Monday 9 June 2014

It's not just about condoms.


When he was five my son came home from school with a letter telling me he was going to be having sex education lessons. Wondering exactly what they were going to teach my tiny weeney little boy I went into school in advance to watch the dvd they were showing.

It was nothing really, it just told them that mummy and daddy have different body parts and you need to have both to make a baby. It then told them that we may be different from one another but difference is good. I remember thinking my son would probably sit in front of it thinking “I’m going to be a fire engine when I grow up” or something equally as random and unrelated to the DVD.

I believe that at some point in his school career though he will get some “proper sex education.”   Our schools quite rightly tell our children that if they have sex without using a condom they can end up with babies and sexually transmitted diseases.

But sex and relationships are so intertwined why don’t schools teach our children what a healthy relationship looks like?
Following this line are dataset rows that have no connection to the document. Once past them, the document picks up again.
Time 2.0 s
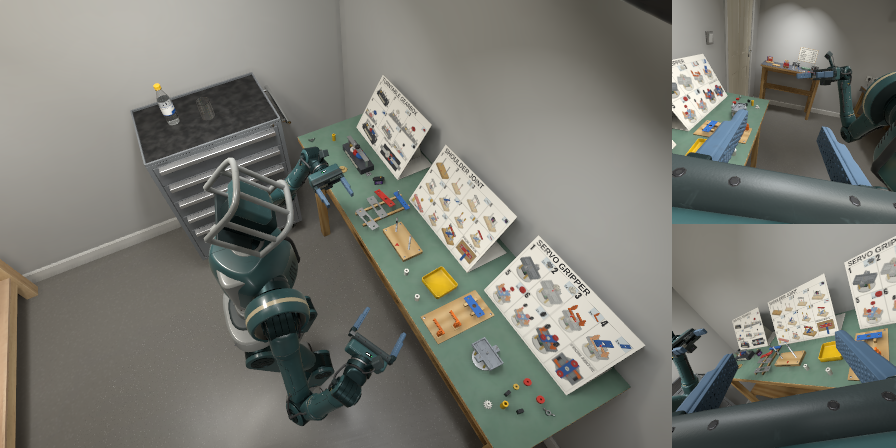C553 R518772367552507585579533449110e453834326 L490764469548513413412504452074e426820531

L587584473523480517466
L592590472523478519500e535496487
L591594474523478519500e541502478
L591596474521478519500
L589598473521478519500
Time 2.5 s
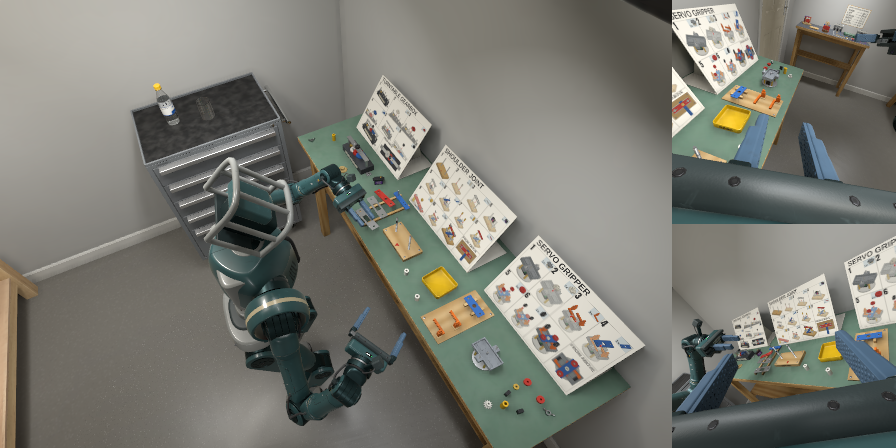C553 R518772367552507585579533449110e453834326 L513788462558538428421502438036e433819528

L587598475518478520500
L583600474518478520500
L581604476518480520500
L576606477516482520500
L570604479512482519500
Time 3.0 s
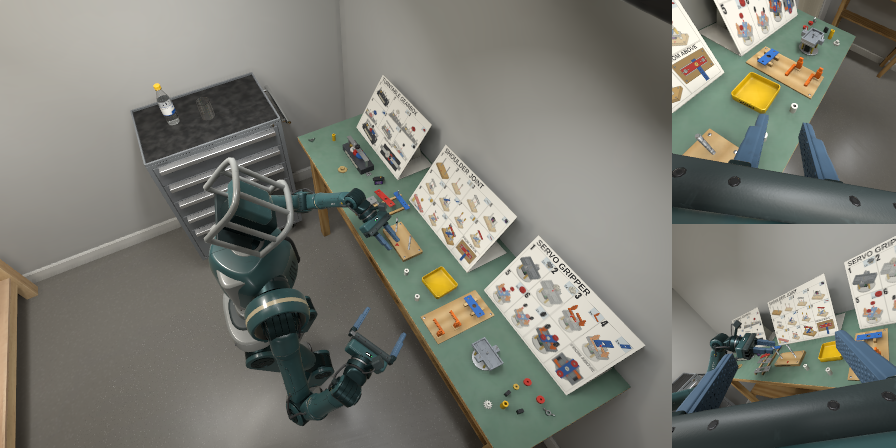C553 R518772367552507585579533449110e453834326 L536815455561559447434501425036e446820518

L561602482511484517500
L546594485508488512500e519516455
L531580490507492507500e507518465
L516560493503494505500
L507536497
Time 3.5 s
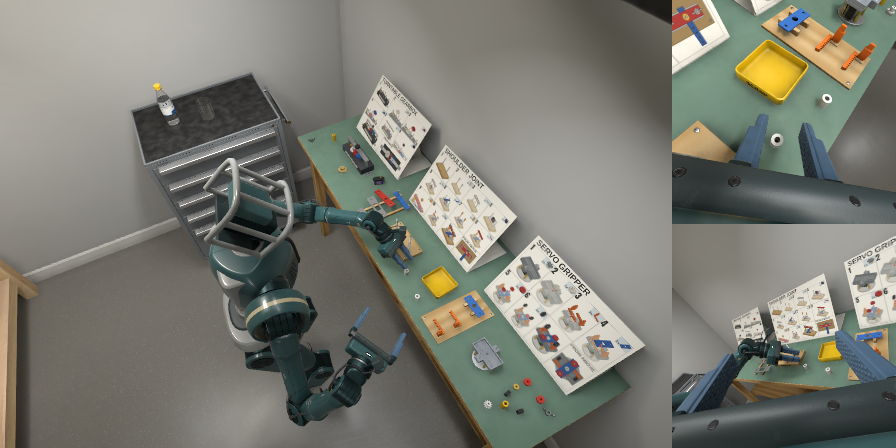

If we can tell children that if you have sex without a condom you’ll probably get pregnant why can’t we tell them that if you have sex without respect you’ll probably get hurt?

In a country that speaks to girls about sexual relationships from the age of 5 why is it that 25% of those girls grow up to be trapped in abusive relationships? In a country that speaks to boys about sexual relationships from the age of 5 why is it that so many of those boys grow up to be abusers?

I’ve always believed we should talk to children about love and respect, about what a healthy relationship looks like. I’ve always thought that if we teach our young girls to demand respect from their sexual partners, if we build their self-esteem and self-confidence and teach them that they can say ”yes” safely but they can also choose to say “no” then we’ll have a much bigger impact on the rate of unwanted pregnancies which the UK seems to lead the rest of Europe in.

But now I also think we need to be teaching girls about the red flags of domestic violence. I look back at the beginnings of my relationship and in retrospect see so many red flags, right from day one, that should have rung alarm bells, and I wonder if I’d been taught those lessons would I have spotted them and got out sooner?

I’m a bit stubborn and when I was 19 I liked to think I knew best so there’s a chance I wouldn’t have. But maybe I would. Maybe other girls would get out quicker if they knew what to look for….

And before all my feminist friends tell me off, we also need to educate boys about abuse. By teaching girls what to expect from a healthy relationship, and what an unhealthy relationship looks like we will better equip them to escape abuse. But educating boys not to abuse is the only way to eradicate abuse.